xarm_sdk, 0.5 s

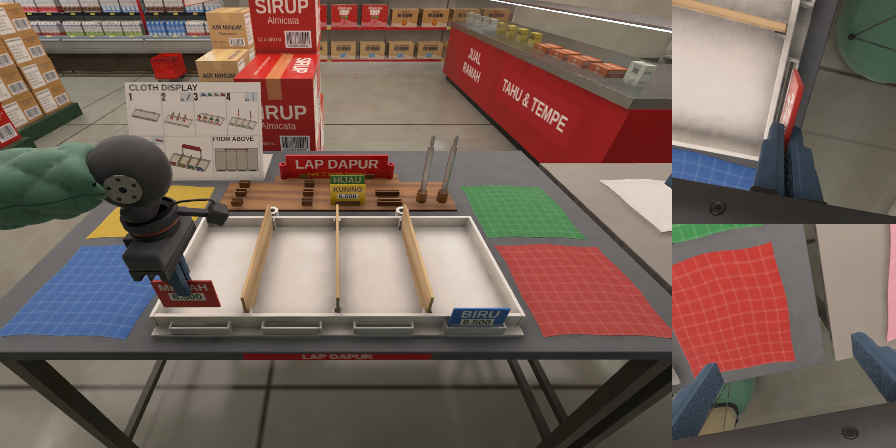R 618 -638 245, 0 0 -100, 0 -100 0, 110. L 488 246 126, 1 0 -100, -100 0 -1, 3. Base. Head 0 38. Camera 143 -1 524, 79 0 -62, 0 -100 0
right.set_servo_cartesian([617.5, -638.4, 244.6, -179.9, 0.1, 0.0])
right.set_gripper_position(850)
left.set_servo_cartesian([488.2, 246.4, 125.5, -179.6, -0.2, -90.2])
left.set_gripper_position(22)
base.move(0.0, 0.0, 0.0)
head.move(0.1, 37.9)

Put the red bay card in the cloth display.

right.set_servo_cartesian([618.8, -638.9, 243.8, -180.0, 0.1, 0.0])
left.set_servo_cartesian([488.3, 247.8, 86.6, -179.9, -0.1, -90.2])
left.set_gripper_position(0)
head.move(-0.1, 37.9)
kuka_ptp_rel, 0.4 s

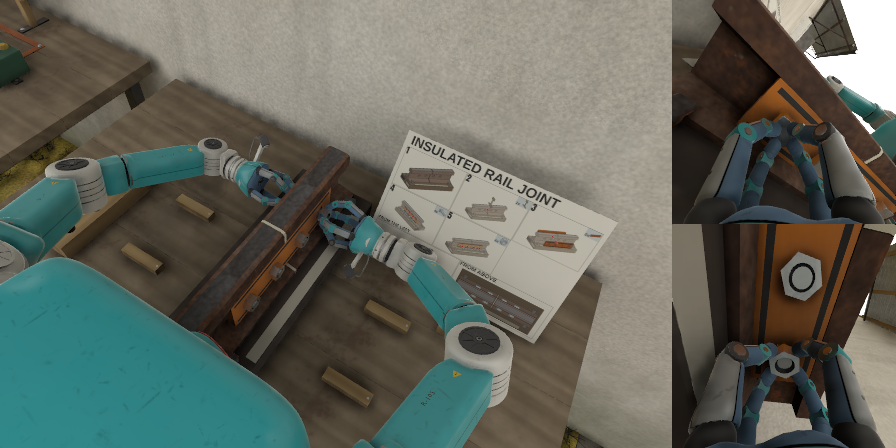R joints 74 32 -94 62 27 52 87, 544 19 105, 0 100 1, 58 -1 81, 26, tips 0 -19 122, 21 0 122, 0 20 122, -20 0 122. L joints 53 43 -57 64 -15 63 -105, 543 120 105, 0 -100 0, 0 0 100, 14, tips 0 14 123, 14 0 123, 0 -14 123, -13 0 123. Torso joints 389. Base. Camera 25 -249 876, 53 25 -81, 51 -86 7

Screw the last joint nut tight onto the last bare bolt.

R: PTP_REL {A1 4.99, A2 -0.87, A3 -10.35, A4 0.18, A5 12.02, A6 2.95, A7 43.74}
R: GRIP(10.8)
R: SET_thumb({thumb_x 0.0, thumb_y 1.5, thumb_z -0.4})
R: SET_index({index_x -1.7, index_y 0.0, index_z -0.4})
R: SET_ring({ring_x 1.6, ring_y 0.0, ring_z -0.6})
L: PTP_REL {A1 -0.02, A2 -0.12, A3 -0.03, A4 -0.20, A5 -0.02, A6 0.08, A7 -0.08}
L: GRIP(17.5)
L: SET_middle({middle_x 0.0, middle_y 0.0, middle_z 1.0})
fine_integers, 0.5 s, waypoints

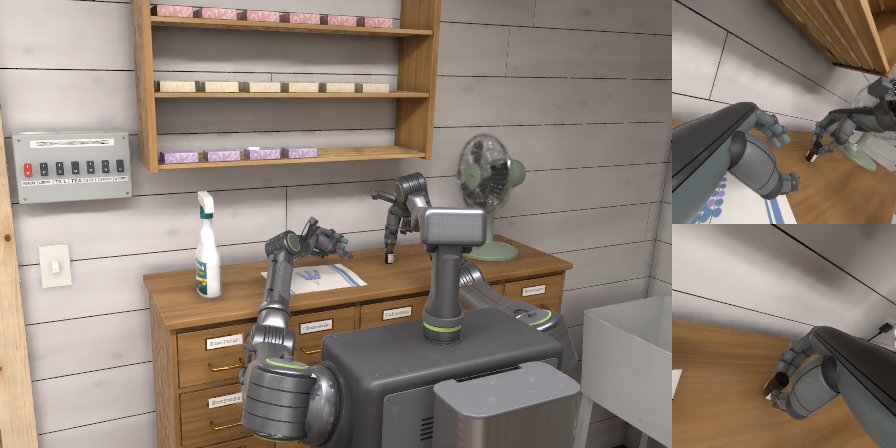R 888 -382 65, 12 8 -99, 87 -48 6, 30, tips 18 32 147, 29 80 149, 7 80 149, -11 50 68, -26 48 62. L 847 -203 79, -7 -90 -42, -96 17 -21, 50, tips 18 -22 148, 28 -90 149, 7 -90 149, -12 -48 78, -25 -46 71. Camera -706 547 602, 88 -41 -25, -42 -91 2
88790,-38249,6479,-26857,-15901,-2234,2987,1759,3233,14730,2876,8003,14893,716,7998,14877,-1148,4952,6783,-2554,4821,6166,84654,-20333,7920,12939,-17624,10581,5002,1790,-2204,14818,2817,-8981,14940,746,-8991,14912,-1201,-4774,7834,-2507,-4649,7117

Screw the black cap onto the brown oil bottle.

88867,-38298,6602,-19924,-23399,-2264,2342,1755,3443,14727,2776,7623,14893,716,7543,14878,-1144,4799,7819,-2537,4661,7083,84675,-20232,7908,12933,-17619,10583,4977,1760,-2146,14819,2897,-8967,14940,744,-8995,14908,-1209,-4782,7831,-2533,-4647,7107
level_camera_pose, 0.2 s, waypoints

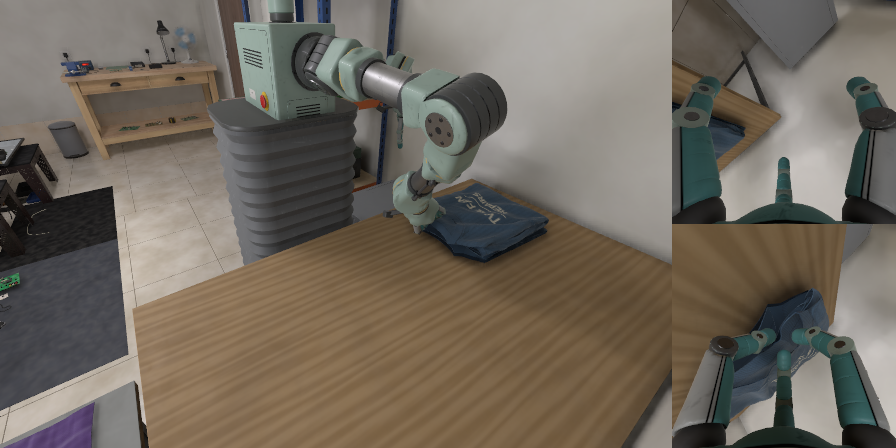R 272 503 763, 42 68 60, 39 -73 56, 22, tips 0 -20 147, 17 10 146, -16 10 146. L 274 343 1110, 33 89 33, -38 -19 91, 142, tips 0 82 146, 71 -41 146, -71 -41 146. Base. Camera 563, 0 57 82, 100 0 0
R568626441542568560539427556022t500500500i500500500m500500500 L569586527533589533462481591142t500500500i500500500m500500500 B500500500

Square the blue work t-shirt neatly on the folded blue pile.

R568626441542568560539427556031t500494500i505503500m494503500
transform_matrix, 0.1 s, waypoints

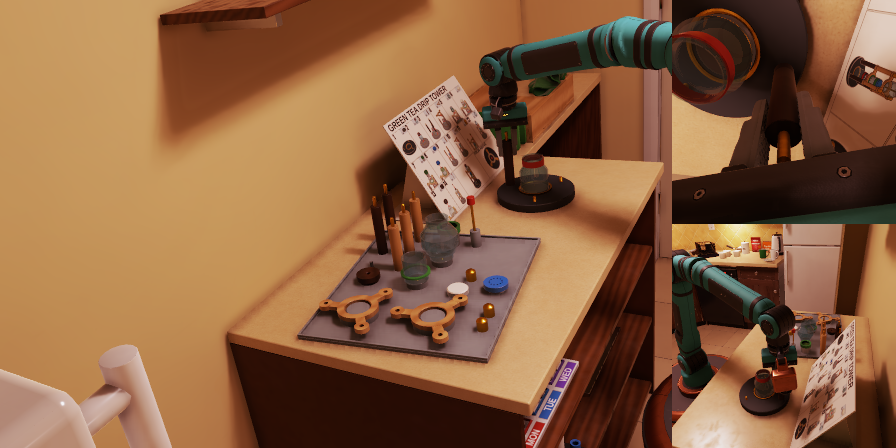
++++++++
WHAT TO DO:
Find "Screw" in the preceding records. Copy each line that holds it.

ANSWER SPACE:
Screw the last joint nut tight onto the last bare bolt.
Screw the black cap onto the brown oil bottle.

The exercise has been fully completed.